As soon as acceptance is indicated, both peers should discard their existing protocol state, remembering only the agreed-upon parameters for the new handshake, and the new handshake should then be carried out, with the party who first sent the handshake_request message serving as the handshake initiator.

We'll defer on providing a precise specification of the parameters of handshake_suggest and handshake_request pending the v0.2 spec draft.

Miscellaneous Considerations

Public Key Disclosure

As discussed above, some parties may be reluctant to disclose their public keys to an unauthenticated third party. If both peers harbor this concern, a curious impasse is reached. This is a hard problem to crack, with a number of seemingly obvious solutions harboring non-obvious but fatal flaws.

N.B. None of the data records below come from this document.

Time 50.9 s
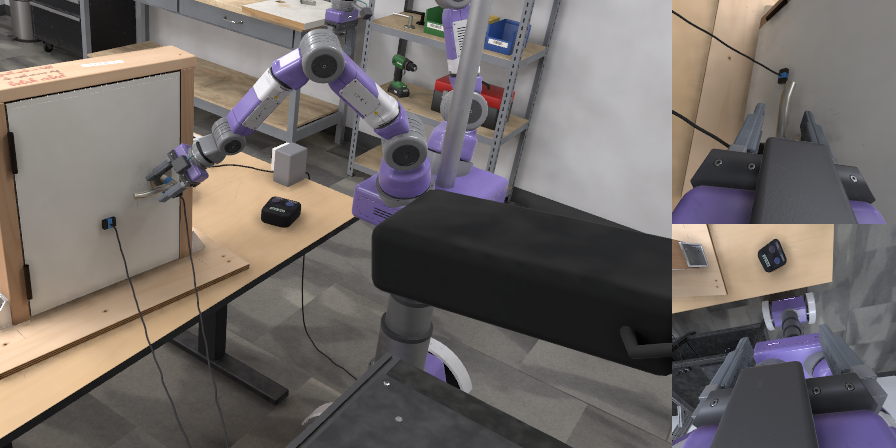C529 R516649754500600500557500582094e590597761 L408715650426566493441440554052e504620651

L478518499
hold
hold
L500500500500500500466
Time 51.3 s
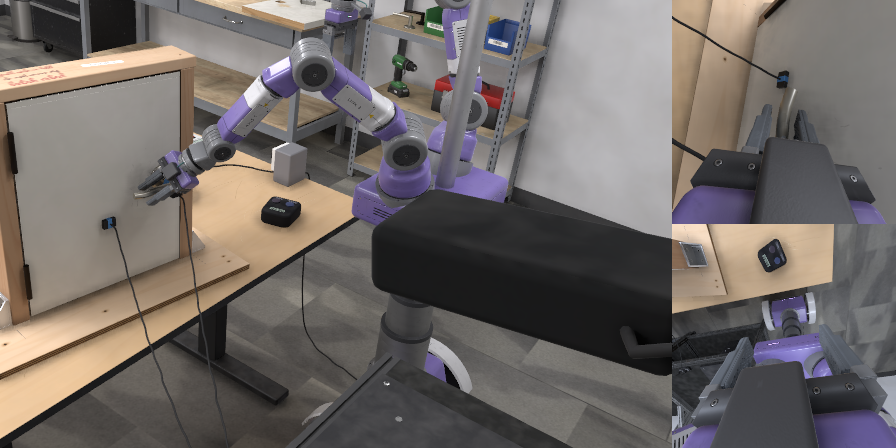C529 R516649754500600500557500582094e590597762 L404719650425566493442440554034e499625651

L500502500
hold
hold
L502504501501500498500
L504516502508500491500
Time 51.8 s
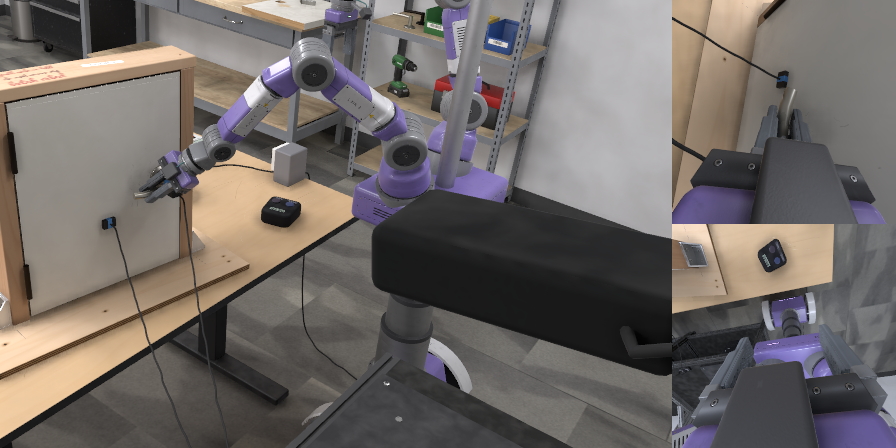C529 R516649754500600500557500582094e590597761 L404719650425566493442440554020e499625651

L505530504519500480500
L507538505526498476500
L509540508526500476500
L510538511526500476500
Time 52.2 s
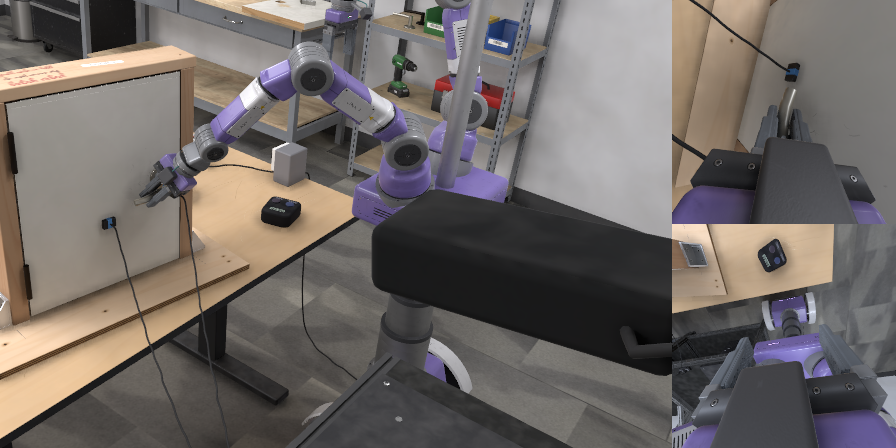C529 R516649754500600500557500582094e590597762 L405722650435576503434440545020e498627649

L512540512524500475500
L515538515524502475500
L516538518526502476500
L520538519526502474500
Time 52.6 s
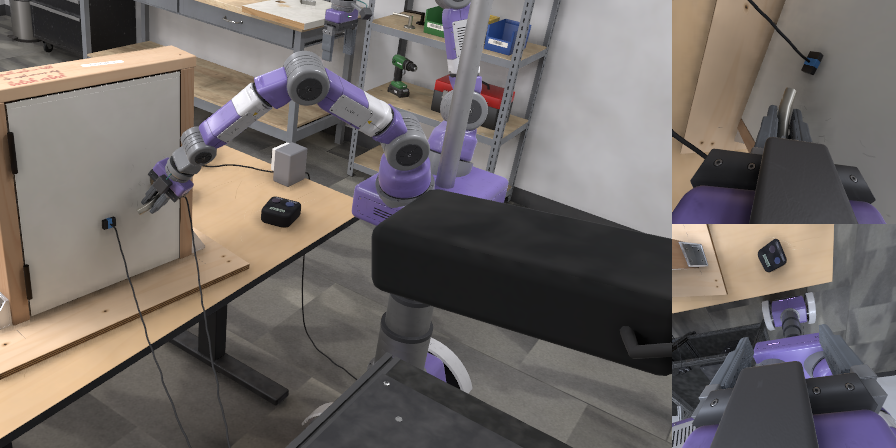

The idea of an approach involving zero-knowledge proofs seems promising but threatens to introduce to the protocol worrying levels of complexity for marginal benefit. This might be an interesting problem for a particularly sharp and motivated contributor to spend some time mulling over.

In-Order Message Delivery

Just as an aside, it's worth noting that the vanilla Noise framework works best in environments guaranteeing in-order delivery of messages. Out-of-order delivery could lead to legitimate messages being decrypted with the wrong key material, causing them to appear invalid. Other protocols such as Signal and OTR face a similar problem and solve it by various means such as order-specifying message headers. These approaches solve the problem but also introduce trivially-recordable metadata and make the protocol significantly easier to fingerprint -- both undesirable properties.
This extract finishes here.